JuliaIntervals/IntervalRootFinding.jl

Multithreading causes random errors

Shmuley95 opened this issue · 3 comments

The minimum working example below should always return 1. When using one thread, everything is fine, but as soon as I run the same code with multiple threads, random errors start creeping up.

using IntervalRootFinding
let
	results = []
	Threads.@threads for iter in 1:1000	
		f(x) = (x^-1)-1
		result = roots(f, 0.0001..10000)
		push!(results, result)
	end
	length(unique(results))
end

I hope you could help identify the issue or find a possible workaround.

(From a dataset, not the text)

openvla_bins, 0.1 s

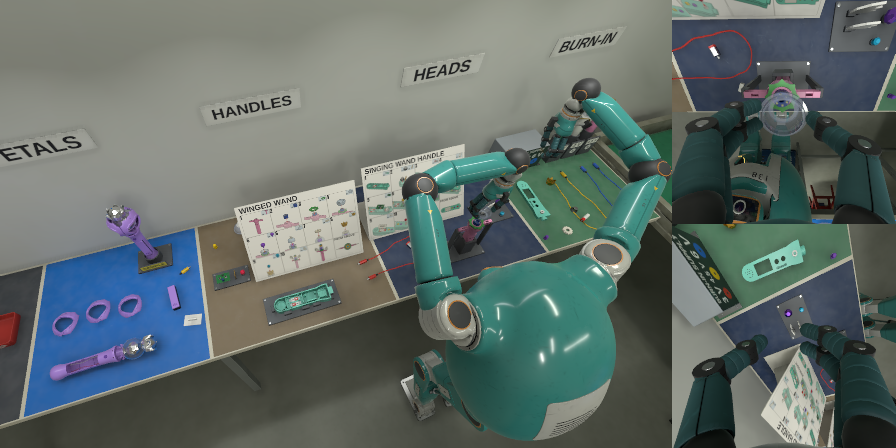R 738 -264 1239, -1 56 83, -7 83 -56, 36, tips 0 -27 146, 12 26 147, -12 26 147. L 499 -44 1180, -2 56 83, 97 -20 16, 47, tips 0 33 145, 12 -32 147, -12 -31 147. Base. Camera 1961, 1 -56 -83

Thank you for your time!

Kolaru commented

Could you give more detail on how you run this code ? I have tried it with the last release and on master, and I don't get any error.

Those are my specs

julia> versioninfo()
Julia Version 1.8.3
Commit 0434deb161e (2022-11-14 20:14 UTC)
Platform Info:
  OS: Linux (x86_64-linux-gnu)
  CPU: 8 × Intel(R) Xeon(R) CPU E5-1620 v2 @ 3.70GHz
  WORD_SIZE: 64
  LIBM: libopenlibm
  LLVM: libLLVM-13.0.1 (ORCJIT, ivybridge)
  Threads: 4 on 8 virtual cores
Environment:
  LD_LIBRARY_PATH = :/home/benoit/lib
  JULIA_EDITOR = code

You will not get an error. Instead, you will get a random integer (on my windows pc with 6 cores around 5-7, on a friend's Macbook with 4 cores usually somewhat lower), which changes on consecutive runs. But the code should always return 1 deterministically, for every element in results should be equal to 1.

Kolaru commented

Oh I see. Looking at the "unique" results with full precision, I get :

julia> using IntervalArithmetic

julia> @format full
Display parameters:
- format: full
- decorations: false
- significant figures: 6

julia> rts = unique(results)
4-element Vector{Any}:
 Root{Interval{Float64}}[Root(Interval(0.9999999999999994, 1.0000000000000007), :unique)]
 Root{Interval{Float64}}[Root(Interval(0.9999999999999997, 1.0000000000000007), :unique)]
 Root{Interval{Float64}}[Root(Interval(0.9999999999999996, 1.0000000000000007), :unique)]
 Root{Interval{Float64}}[Root(Interval(0.9999999999999994, 1.0000000000000004), :unique)]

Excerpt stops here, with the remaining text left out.